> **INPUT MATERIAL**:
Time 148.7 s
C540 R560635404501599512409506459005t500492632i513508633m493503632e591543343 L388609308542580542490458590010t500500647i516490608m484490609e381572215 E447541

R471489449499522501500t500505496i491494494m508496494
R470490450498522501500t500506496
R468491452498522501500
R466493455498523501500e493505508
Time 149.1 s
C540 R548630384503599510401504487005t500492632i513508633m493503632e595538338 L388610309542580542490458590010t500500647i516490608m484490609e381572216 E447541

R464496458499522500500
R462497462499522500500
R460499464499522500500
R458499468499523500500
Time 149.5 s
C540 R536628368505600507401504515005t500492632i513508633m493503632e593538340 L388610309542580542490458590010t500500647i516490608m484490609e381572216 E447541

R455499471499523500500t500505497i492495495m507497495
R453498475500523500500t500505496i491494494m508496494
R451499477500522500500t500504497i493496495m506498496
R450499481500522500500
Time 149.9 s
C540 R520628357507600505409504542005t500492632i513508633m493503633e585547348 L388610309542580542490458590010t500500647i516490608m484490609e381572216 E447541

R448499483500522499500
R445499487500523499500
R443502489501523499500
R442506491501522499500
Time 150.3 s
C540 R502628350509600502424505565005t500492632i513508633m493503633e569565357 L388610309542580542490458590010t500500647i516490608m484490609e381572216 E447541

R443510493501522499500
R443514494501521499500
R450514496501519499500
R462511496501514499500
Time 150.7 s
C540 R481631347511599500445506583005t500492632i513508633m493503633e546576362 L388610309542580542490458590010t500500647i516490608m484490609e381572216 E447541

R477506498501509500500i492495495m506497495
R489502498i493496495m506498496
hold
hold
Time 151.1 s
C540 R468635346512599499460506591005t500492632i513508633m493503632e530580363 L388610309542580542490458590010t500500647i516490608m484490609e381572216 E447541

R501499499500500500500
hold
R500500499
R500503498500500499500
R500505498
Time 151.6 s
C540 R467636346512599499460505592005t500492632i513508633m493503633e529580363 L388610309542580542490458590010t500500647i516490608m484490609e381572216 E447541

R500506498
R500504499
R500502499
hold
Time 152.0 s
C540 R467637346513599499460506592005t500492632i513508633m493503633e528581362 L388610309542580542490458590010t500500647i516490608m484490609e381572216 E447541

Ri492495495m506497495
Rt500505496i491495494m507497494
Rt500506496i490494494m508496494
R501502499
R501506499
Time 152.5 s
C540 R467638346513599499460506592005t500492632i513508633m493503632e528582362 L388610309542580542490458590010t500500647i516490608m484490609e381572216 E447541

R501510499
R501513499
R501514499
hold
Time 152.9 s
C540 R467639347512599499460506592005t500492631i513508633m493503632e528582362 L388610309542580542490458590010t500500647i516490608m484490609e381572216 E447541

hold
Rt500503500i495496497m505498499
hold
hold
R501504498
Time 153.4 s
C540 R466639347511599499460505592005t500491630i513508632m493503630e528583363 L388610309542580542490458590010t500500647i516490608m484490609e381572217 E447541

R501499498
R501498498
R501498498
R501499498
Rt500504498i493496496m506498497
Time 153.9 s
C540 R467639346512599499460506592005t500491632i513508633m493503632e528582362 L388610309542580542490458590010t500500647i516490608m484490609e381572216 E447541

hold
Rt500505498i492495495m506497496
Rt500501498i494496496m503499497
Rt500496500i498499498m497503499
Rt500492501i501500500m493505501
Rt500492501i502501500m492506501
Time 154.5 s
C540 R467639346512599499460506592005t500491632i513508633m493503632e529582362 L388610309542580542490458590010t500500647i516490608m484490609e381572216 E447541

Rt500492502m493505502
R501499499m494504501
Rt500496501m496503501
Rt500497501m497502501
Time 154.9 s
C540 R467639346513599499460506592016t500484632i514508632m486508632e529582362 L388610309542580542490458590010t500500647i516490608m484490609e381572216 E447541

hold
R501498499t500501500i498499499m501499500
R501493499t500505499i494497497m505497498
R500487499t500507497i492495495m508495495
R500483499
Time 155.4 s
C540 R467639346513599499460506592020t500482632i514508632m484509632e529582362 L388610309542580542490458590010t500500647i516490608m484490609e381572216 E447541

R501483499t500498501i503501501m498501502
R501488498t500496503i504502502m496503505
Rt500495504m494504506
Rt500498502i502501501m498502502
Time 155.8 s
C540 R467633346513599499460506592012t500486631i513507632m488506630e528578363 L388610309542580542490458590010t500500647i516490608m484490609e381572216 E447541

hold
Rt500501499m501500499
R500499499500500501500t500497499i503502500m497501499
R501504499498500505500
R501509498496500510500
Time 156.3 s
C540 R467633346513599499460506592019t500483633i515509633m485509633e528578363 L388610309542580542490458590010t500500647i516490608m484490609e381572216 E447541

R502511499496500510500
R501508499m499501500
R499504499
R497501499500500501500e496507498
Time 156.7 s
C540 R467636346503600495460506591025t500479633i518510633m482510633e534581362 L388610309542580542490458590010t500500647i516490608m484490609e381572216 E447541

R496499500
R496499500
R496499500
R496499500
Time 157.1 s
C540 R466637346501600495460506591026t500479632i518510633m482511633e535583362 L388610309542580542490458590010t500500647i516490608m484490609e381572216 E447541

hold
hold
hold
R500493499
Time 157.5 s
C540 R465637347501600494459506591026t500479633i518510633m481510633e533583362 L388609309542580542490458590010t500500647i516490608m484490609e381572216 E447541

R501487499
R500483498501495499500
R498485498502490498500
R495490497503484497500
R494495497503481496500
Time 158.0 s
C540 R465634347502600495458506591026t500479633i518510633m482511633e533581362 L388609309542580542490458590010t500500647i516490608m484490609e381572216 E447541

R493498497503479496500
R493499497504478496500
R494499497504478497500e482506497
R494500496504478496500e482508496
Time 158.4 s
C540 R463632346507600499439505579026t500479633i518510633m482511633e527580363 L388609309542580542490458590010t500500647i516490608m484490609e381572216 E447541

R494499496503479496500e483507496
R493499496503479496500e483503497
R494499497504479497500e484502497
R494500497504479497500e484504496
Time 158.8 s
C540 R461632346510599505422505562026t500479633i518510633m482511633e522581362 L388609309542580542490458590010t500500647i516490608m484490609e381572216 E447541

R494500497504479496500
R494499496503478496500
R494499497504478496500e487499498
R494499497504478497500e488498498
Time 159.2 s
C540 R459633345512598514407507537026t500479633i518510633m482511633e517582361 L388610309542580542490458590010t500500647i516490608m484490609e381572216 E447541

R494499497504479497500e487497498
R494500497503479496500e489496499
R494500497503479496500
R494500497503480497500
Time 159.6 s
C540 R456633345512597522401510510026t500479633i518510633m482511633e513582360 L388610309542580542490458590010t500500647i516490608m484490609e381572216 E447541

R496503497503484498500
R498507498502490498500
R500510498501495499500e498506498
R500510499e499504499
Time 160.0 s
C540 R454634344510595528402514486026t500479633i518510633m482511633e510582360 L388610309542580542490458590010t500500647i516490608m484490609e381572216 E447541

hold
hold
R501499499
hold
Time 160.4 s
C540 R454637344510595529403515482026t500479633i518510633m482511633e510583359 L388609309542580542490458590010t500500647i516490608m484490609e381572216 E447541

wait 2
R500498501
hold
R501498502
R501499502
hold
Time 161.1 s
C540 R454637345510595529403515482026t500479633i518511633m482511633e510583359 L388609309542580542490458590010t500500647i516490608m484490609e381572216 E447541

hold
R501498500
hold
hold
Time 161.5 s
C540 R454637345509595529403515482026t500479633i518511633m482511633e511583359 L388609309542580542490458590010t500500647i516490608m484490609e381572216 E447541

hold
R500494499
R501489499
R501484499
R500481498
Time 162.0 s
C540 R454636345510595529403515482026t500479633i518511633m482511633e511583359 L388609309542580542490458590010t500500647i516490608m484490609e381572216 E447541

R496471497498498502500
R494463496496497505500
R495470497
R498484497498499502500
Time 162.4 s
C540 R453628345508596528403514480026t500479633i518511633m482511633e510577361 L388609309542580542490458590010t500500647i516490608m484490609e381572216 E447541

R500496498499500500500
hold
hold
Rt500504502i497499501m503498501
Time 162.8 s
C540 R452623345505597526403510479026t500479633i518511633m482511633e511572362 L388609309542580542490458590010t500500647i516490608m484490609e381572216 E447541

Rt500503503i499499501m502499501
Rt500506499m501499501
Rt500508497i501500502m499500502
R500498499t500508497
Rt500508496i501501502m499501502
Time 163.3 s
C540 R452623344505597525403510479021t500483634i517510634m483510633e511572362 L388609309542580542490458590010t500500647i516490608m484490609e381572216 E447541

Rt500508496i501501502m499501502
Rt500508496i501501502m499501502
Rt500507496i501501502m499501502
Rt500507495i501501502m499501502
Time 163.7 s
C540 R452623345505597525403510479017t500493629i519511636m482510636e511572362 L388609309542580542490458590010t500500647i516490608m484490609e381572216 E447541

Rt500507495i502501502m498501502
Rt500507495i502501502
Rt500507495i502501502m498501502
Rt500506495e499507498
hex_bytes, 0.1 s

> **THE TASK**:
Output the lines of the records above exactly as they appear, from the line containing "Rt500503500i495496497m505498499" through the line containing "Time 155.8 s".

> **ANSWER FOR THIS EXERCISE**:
Rt500503500i495496497m505498499
hold
hold
R501504498
Time 153.4 s
C540 R466639347511599499460505592005t500491630i513508632m493503630e528583363 L388610309542580542490458590010t500500647i516490608m484490609e381572217 E447541

R501499498
R501498498
R501498498
R501499498
Rt500504498i493496496m506498497
Time 153.9 s
C540 R467639346512599499460506592005t500491632i513508633m493503632e528582362 L388610309542580542490458590010t500500647i516490608m484490609e381572216 E447541

hold
Rt500505498i492495495m506497496
Rt500501498i494496496m503499497
Rt500496500i498499498m497503499
Rt500492501i501500500m493505501
Rt500492501i502501500m492506501
Time 154.5 s
C540 R467639346512599499460506592005t500491632i513508633m493503632e529582362 L388610309542580542490458590010t500500647i516490608m484490609e381572216 E447541

Rt500492502m493505502
R501499499m494504501
Rt500496501m496503501
Rt500497501m497502501
Time 154.9 s
C540 R467639346513599499460506592016t500484632i514508632m486508632e529582362 L388610309542580542490458590010t500500647i516490608m484490609e381572216 E447541

hold
R501498499t500501500i498499499m501499500
R501493499t500505499i494497497m505497498
R500487499t500507497i492495495m508495495
R500483499
Time 155.4 s
C540 R467639346513599499460506592020t500482632i514508632m484509632e529582362 L388610309542580542490458590010t500500647i516490608m484490609e381572216 E447541

R501483499t500498501i503501501m498501502
R501488498t500496503i504502502m496503505
Rt500495504m494504506
Rt500498502i502501501m498502502
Time 155.8 s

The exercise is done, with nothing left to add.